A very old custom was popular throughout the country was for residents of a parish to take an annual walk around all of the boundary stones on 'Rogation Sunday', led by members of the clergy. This is on the fifth Sunday after Easter. It was called 'Beating the Bounds' and its purpose was to pass down a memory of the boundary stones' locations to younger people and to pray for a successful harvest along the way. In some areas a small child would be held upside-down and whacked at each boundary stone to instill the memory, then rewarded for his pains. Penistone Round Table still organises a boundary walk each year at around the right time - but without the whacking.

Streets, Lanes and Roads
Street names and house numbers started in this area in 1881. Most are named after important local people, like Shrewsbury, Mortimer, Clarel, Dransfield or based on local features, such as Church View Road, Bluebell Avenue, Berry Well, The Green, etc. but a few pretend 'olde worlde' ones have recently appeared, 'Mews', 'Court', etc. I'm waiting for something like 'Wishing Well Mews', so that we can nickname it Horse Trough Drive.

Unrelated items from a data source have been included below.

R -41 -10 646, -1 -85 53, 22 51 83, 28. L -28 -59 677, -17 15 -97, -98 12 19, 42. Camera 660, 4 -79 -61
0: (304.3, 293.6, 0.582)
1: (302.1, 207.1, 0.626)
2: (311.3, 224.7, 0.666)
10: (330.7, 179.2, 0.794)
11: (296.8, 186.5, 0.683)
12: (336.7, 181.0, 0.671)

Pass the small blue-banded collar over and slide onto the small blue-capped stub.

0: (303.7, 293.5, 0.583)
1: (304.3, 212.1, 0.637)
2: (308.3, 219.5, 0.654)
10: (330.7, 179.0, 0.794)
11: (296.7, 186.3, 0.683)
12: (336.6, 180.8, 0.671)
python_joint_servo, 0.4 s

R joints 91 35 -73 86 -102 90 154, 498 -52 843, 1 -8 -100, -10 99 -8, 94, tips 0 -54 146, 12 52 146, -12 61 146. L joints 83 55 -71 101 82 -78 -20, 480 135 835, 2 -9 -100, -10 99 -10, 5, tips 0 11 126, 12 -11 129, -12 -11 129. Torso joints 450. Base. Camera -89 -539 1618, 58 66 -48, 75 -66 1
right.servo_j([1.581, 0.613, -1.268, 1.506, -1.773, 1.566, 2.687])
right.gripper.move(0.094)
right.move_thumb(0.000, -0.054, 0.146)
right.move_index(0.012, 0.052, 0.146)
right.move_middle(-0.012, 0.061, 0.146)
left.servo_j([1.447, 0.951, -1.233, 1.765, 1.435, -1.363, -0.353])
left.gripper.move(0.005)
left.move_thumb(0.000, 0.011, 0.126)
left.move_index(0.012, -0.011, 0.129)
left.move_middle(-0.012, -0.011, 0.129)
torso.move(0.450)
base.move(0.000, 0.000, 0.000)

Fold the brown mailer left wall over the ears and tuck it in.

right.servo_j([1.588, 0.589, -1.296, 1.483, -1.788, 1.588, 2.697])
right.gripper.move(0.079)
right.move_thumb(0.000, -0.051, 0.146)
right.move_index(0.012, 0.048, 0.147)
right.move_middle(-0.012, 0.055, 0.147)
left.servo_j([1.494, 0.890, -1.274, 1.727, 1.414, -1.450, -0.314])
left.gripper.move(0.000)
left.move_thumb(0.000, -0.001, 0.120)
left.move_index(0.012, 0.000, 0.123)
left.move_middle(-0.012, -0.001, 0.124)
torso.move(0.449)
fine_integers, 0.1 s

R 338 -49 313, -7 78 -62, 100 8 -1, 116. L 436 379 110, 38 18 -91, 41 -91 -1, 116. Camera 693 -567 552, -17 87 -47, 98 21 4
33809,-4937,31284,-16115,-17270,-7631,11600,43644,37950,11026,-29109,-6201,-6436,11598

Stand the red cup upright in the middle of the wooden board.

House numbers start from the end of the road closest to the town centre. It is a convention in the UK that odd numbers are on one side of the street and even numbers on the other side. Occasionally, you find that the unlucky number '13' does not exist, but has been replaced by something like 12a. Nearly all houses have a number but some might also have names. Sometimes with old houses, they have only a name. Our area is a postal district of distant Sheffield and postcodes are now prefixed S36 (previously S30).